Gravity models have long been popular for analyzing economic phenomena related to the movement of goods and services, capital, or even people; however, data limitations regarding migration flows have hindered their use in this context. With access to improved bilateral (country to country) data, researchers can now use gravity models to better assess the impacts of migration policy, for instance, the effects of visa restriction policies on migration flows. The specification, estimation, and interpretation of gravity models are illustrated in different contexts and limitations of current practices are described to enable policymakers to make better informed decisions.
Gravity models provide an intuitive framework to understand the determinants of flows between countries, in particular: trade, migration, or capital.
Gravity models can easily be derived from theoretical models such as random utility maximization models.
There are multiple methods to account for analytical challenges associated with gravity models such as the use of instrumental variables or fixed effects.
Empirical models can easily be augmented to consider different additional controls and policy variables.
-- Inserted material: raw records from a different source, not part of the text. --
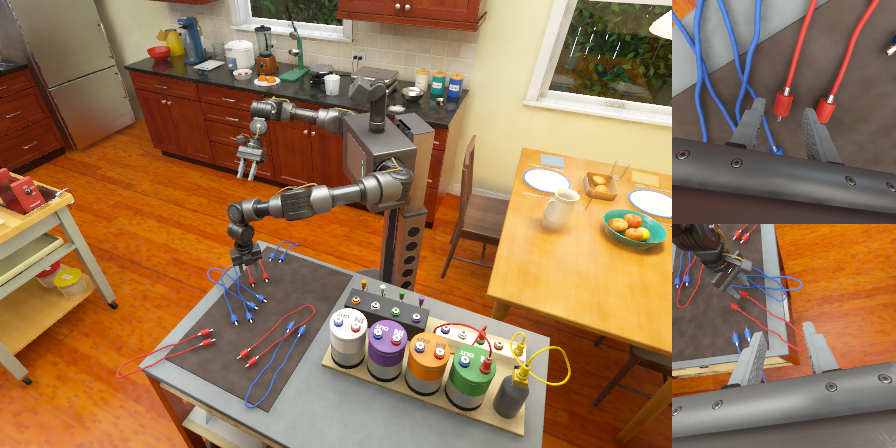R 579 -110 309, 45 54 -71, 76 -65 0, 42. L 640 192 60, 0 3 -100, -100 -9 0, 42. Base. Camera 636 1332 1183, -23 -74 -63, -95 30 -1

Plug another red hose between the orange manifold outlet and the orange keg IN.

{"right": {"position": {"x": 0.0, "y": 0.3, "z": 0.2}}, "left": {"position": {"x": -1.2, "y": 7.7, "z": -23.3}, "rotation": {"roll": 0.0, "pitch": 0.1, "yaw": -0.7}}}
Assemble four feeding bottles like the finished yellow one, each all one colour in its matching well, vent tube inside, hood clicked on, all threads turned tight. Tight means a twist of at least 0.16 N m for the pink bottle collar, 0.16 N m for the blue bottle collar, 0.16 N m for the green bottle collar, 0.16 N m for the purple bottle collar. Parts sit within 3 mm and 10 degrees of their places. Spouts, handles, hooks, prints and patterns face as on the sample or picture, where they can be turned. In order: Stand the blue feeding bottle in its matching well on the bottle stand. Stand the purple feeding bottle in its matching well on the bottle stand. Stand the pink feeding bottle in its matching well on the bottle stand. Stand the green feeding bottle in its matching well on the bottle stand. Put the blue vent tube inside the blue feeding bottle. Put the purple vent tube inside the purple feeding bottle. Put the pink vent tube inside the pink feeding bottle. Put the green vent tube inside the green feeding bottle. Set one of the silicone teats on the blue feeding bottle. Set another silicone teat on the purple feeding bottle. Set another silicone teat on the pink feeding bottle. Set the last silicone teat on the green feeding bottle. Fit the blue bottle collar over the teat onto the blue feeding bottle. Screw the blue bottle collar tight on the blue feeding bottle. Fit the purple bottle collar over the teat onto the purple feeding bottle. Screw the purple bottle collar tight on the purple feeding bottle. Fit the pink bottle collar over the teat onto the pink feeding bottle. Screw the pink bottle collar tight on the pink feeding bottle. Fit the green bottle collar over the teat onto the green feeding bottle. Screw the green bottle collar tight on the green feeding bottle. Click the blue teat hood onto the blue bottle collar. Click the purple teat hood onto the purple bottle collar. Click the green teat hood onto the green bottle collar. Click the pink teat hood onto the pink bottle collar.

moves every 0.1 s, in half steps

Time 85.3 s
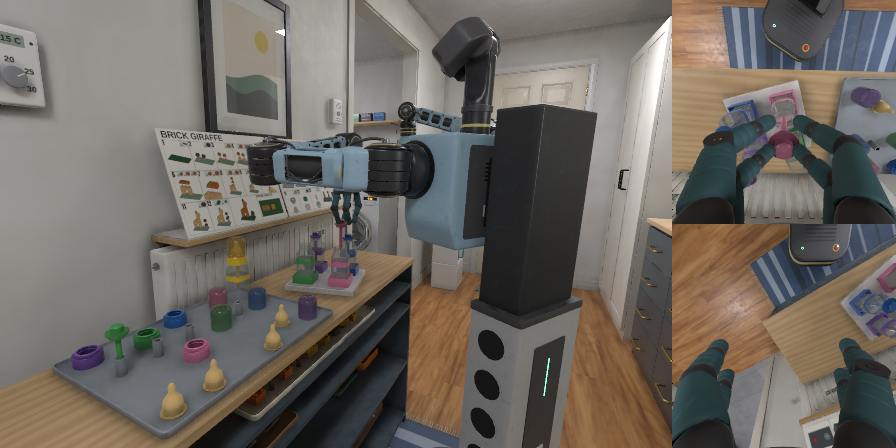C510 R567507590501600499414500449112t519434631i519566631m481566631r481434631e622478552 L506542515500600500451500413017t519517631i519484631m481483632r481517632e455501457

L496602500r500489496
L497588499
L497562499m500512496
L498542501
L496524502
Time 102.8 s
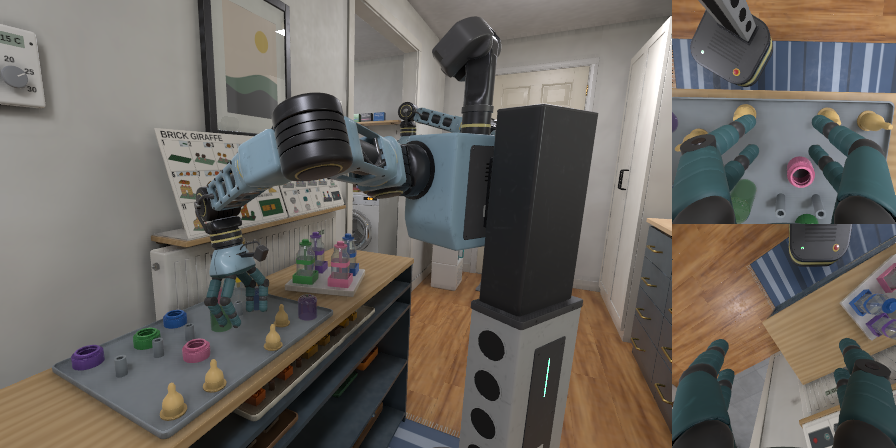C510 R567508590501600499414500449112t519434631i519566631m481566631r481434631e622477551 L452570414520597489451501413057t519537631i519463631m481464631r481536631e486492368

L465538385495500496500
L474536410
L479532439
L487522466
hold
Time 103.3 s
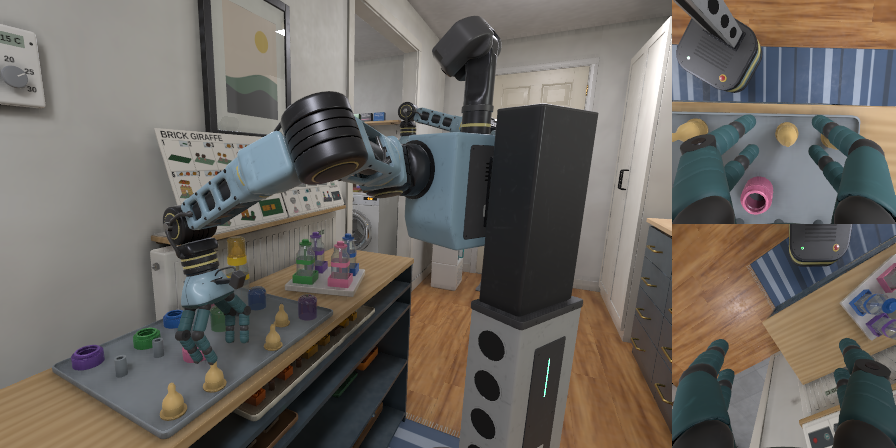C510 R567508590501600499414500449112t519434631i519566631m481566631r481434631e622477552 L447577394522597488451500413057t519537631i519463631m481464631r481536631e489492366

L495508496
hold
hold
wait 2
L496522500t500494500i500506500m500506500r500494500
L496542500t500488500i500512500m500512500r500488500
The estimation of gravity models requires country-pairs detailed data (i.e. data regarding two specific countries experiencing direct flows between them), which is not always easy to obtain.
Gravity models encounter difficulty when using data sets that include negative or zero values; some solutions are being investigated, but the challenge remains.
The interpretation of gravity model results from a policy perspective is not always straightforward due to questions regarding data completeness and other influencing factors.